La proposition de loi n'a pas été adoptée par la commission, au prétexte qu'elle remettrait en cause le fonctionnement des autorités de contrôle. C'est un véritable aveuglement dont ferait preuve le Gouvernement en ne reconnaissant pas l'existence d'un problème récurrent de contestation de la rigueur du BEA, dû à sa situation, et en refusant de transcrire en droit français un règlement européen, que j'ai certes anticipé, mais qui maintenant s'impose à nous avec, je le répète, les mêmes objectifs c'est-à-dire le renforcement des Bureaux d'enquêtes et d'analyses européens pour un meilleur traitement de la sécurité aérienne.

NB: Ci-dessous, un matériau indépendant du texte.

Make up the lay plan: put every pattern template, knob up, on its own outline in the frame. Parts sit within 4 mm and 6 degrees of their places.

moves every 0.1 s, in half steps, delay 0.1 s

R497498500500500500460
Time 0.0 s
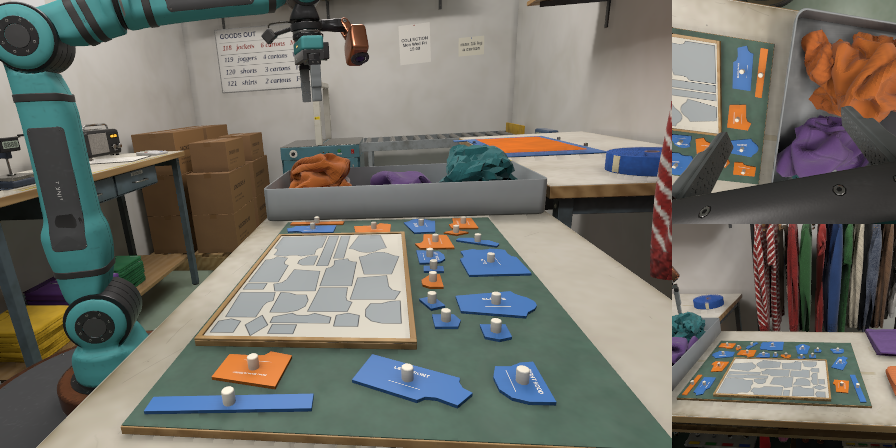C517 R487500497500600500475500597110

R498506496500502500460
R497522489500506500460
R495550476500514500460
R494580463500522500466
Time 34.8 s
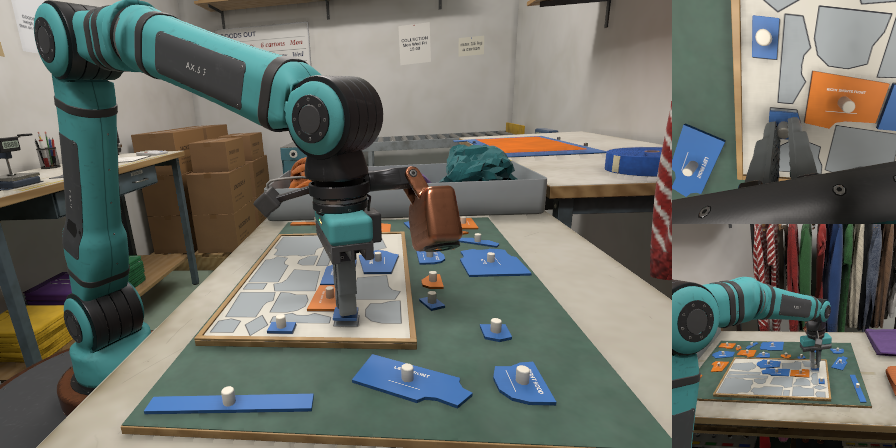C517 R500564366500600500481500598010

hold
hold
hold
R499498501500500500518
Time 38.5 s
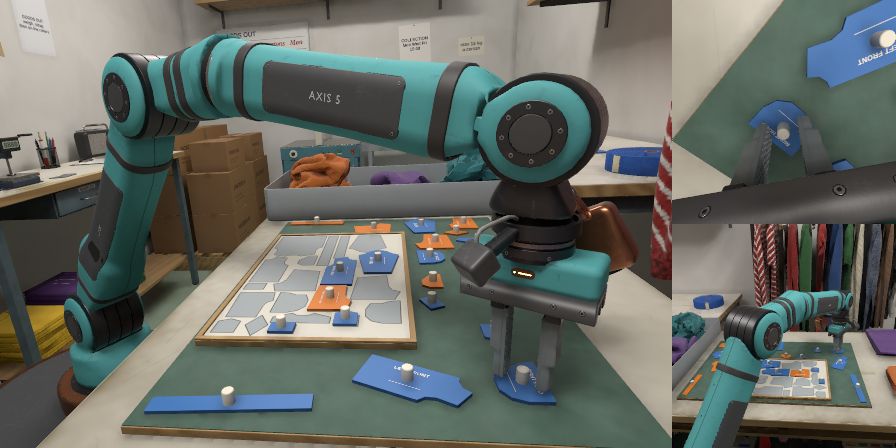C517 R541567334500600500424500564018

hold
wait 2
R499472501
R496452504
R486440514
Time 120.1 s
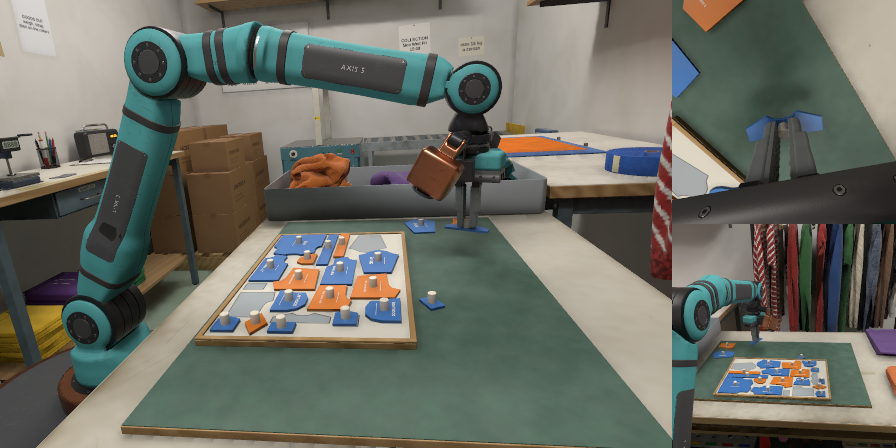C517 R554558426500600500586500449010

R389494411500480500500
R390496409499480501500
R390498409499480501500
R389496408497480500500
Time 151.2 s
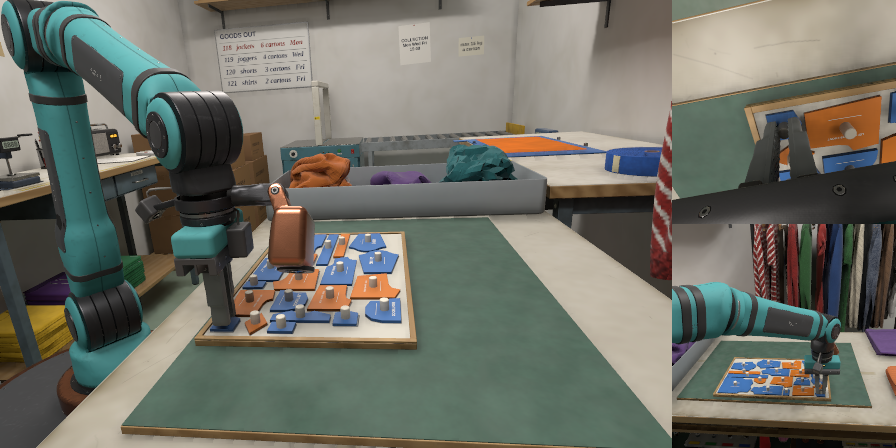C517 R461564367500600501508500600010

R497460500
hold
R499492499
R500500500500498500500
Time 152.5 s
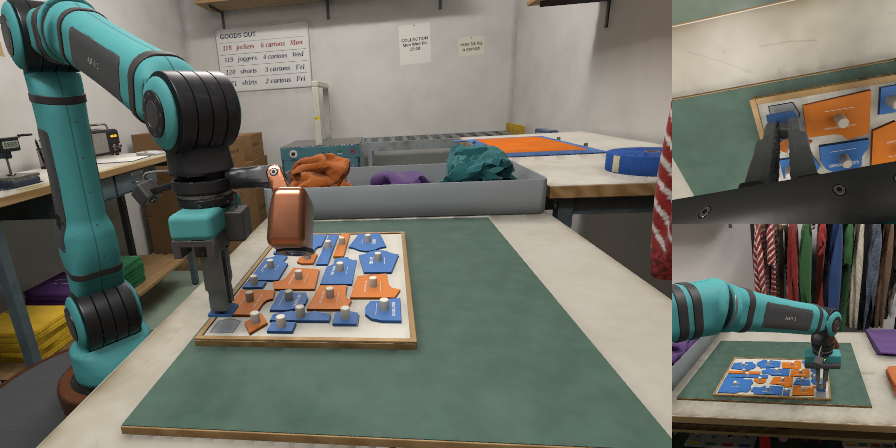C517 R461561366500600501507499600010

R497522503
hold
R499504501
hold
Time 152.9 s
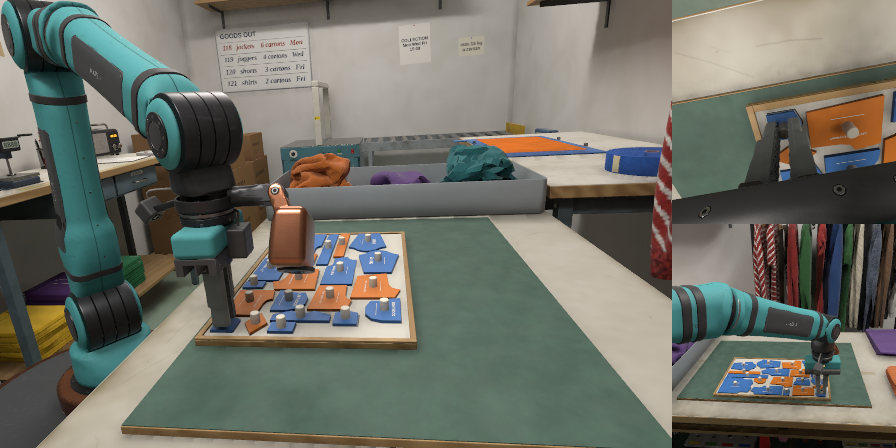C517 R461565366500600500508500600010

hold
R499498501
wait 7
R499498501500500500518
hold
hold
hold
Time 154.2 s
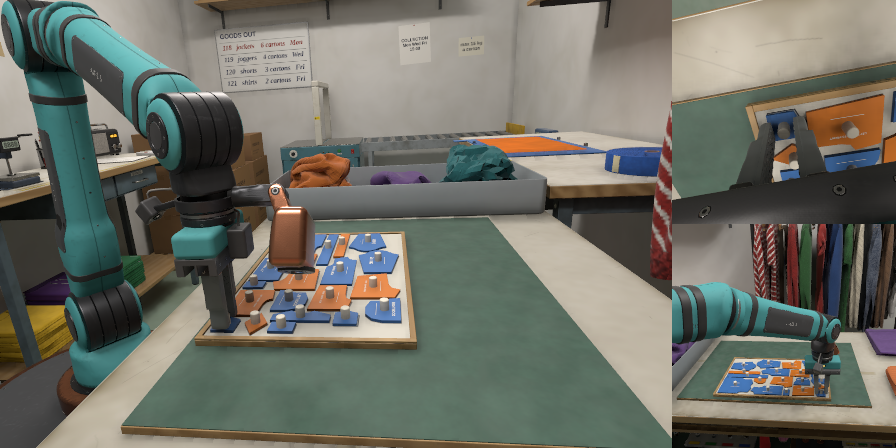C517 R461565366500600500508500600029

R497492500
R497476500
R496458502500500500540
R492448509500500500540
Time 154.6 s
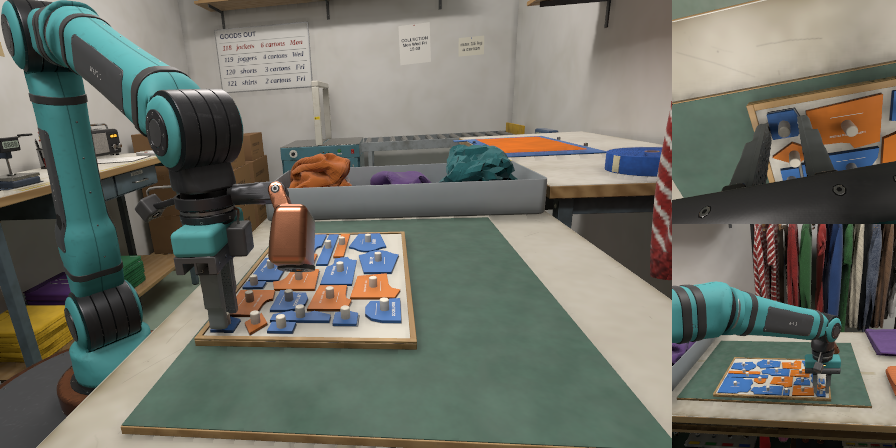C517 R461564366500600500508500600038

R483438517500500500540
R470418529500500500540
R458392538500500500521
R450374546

Je conclurai, monsieur le ministre, en vous lisant deux extraits du courrier que m'avait fait parvenir le 7 mai 2012 le directeur de cabinet de votre prédécesseur : « D'une manière générale, le BEA et la DGAC accueillent favorablement le projet, considérant qu'il peut renforcer la transparence et l'efficacité des enquêtes et analyses en faveur de la sécurité aérienne. (...) La DGAC considère qu'il serait préférable de présenter cette proposition de loi après adoption par l'Union européenne du règlement sur les enquêtes et la prévention des accidents et des incidents dans l'aviation civile, afin de pouvoir y inscrire la transcription des nouvelles dispositions communautaires en la matière » – ce qui est le cas.

Monsieur 1e ministre, personne ne comprendrait un refus de votre part sur cette avancée en matière de sécurité aérienne, à moins de vous soupçonner d'un esprit partisan. Je compte donc sur la sagesse du Gouvernement.